The main reason [I quit] was the disturbing new player-base. The game got bigger with every new expansion that was released, and as it got bigger, it brought in a vast amount of new players. I noticed that more and more “normal” people who had active and pleasurable social lives were starting to play the game, as the new changes catered to such a crowd. WoW no longer became a sanctuary where I could hide from the evils of the world, because the evils of the world had now followed me there. I saw people bragging online about their sexual experiences with girls… and they used the term “virgin” as an insult to people who were more immersed in the game than them. The insult stung, because it was true. Us virgins did tend to get more immersed in such things, because our real lives were lacking. I couldn’t stand to play WoW knowing that my enemies, the people I hate and envy so much for having sexual lives, were now playing the same game as me. There was no point anymore. I realized what a terrible mistake I made to turn my back on the world again. The world is brutal, and I need to fight for my place in it. My life was at a crucial turning point, and I couldn’t waste any more precious time … The world views me as a weakling. Perhaps I needed to prove the world wrong.

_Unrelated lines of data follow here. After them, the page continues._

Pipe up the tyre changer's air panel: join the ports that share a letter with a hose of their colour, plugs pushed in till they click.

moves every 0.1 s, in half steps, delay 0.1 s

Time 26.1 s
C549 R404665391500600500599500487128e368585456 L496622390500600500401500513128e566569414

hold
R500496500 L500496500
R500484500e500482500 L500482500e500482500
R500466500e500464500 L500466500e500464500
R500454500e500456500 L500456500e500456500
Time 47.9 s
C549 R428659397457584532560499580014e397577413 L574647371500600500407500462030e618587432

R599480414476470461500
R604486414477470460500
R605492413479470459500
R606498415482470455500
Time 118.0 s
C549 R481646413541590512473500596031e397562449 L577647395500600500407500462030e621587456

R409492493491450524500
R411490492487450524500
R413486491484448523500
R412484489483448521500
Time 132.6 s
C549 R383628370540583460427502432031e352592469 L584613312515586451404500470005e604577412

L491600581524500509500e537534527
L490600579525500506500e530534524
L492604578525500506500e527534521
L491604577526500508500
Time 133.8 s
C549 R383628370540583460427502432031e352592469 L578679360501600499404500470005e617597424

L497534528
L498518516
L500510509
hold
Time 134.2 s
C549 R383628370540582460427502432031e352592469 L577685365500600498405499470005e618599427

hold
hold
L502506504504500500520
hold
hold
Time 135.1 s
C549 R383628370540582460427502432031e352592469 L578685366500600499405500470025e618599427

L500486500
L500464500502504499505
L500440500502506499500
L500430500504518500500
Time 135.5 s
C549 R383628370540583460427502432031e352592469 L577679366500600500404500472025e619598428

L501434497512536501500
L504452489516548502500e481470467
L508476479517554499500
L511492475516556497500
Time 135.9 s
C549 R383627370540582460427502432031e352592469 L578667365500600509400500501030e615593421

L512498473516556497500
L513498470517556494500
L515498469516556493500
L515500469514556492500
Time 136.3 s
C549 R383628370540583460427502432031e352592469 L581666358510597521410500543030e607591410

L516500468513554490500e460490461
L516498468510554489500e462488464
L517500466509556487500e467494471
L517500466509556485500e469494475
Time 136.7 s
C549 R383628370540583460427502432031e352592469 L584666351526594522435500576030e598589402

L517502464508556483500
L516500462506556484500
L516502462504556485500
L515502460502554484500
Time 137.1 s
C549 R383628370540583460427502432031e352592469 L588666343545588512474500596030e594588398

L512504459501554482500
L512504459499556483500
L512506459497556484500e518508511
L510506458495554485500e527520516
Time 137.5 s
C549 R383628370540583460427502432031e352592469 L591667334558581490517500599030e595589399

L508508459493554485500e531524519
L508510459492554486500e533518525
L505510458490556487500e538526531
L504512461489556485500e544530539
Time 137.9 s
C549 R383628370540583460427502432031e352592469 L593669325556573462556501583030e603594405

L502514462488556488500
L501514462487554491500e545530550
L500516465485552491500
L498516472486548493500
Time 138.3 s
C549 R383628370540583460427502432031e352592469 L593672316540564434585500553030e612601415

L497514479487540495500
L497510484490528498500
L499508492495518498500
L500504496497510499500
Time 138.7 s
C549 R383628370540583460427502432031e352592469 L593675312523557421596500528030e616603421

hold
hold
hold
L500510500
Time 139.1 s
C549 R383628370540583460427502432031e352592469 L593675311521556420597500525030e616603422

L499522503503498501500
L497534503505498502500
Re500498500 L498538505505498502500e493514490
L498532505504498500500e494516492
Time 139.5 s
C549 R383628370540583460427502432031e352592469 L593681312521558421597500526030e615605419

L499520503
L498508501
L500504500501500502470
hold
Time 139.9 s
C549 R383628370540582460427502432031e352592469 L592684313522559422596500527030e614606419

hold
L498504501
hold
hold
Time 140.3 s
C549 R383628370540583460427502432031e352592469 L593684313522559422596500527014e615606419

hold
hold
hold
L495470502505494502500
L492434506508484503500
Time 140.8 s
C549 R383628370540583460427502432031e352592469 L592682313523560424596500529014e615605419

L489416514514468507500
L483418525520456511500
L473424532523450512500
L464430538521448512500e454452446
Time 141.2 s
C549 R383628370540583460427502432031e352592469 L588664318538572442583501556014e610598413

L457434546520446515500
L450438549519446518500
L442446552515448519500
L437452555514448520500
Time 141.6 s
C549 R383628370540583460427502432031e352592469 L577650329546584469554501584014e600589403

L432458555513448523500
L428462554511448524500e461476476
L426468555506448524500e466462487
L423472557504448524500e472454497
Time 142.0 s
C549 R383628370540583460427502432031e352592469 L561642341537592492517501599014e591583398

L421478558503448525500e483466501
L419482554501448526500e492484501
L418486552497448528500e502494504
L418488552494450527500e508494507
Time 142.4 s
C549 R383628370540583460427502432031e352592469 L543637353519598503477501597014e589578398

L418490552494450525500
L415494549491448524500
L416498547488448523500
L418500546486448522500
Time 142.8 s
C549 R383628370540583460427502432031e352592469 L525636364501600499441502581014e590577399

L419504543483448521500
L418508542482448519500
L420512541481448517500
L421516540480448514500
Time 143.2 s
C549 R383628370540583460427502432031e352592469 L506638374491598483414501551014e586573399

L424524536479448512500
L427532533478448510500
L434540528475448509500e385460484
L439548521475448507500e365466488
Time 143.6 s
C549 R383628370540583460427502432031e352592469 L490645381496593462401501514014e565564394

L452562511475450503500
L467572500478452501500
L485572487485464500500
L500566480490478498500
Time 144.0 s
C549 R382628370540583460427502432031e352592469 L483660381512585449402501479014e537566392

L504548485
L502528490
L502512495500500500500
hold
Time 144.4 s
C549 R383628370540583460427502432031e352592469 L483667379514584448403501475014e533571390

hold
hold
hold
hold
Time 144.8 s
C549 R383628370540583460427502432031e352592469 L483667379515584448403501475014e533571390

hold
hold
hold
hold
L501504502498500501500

It’s obvious that Rodger’s principal motivations, as repeatedly indicated by this horrific account, are misogyny, jealousy, and a monstrous sense of entitlement. “I will destroy all women because I can never have them,” he writes later on. “I will make them all suffer for rejecting me. I will arm myself with deadly weapons and wage a war against all women and the men they are attracted to. And I will slaughter them like the animals they are.” The killings have little to do with fictional crime sprees, let alone orcs and elves. Video games became a trigger when they failed to insulate him from his rage, not because they tacitly encouraged it all along. 

When the burgeoning online gamer community didn’t make him feel inferior, it reflected an ugly self-image. Rodger let slip some disdain for a polite pair of housemates who did nothing but stay in and play video games all day. Later, he said he was repulsed to share his living space with “the biggest nerds I had ever seen,” two foreign students that he declared he would happily stab to death in their beds with “no regrets.” It appears, then, that video games impacted Rodger’s delusions only insofar as he thought them the typical vice of hopeless weaklings, losers, and virgins. His fury was directed exclusively at actual people, i.e. women, for driving him to those alternate realities in the first place. 

Rodger’s concluding remarks touch upon the ideas of abolishing sex and the forced artificial insemination of women, the first steps toward an imagined utopia. “In such a pure world,” he argues, “the man’s mind can develop to greater heights than ever before. Future generations will live their lives free of having to worry about the barbarity of sex and women, which will enable them to expand their intelligence and advance the human race to a state of perfect civilization.”

I can’t imagine there’s much call for violent games in a post-masculine paradise like that.